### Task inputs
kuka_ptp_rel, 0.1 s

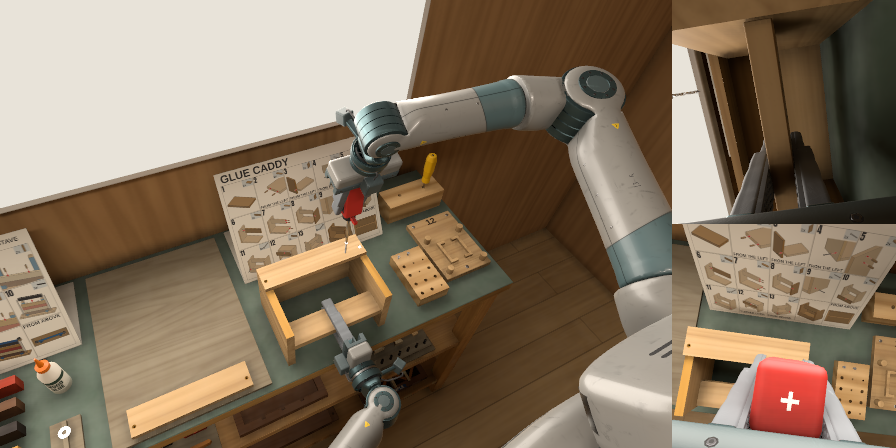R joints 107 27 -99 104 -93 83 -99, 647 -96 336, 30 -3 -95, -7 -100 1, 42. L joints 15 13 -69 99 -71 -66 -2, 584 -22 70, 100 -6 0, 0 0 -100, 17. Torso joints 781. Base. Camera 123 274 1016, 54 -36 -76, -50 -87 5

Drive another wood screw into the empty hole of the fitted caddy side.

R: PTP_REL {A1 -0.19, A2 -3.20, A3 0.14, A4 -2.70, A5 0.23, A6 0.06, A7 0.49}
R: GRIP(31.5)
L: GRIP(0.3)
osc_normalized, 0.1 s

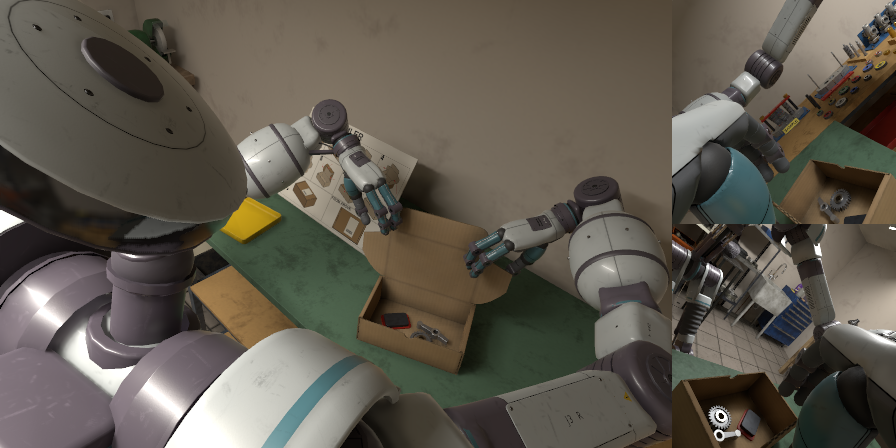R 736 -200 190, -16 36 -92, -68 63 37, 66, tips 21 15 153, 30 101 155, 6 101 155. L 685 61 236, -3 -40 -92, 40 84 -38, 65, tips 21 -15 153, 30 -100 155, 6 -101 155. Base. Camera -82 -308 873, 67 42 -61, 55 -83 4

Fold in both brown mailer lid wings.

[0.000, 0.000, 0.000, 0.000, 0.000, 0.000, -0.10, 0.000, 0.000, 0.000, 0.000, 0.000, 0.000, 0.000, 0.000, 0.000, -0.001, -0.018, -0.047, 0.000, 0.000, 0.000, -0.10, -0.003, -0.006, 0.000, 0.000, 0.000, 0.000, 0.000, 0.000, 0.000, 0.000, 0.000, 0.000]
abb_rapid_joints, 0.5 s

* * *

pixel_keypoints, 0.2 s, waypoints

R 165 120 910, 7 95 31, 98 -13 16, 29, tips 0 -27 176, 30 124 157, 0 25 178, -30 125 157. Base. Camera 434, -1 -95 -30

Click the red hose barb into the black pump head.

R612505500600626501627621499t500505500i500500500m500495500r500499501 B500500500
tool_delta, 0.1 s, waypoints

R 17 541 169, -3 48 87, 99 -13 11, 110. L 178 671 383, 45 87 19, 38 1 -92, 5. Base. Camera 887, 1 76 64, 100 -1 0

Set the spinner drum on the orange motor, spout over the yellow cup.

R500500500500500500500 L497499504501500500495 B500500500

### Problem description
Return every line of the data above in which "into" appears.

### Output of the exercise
Drive another wood screw into the empty hole of the fitted caddy side.
Click the red hose barb into the black pump head.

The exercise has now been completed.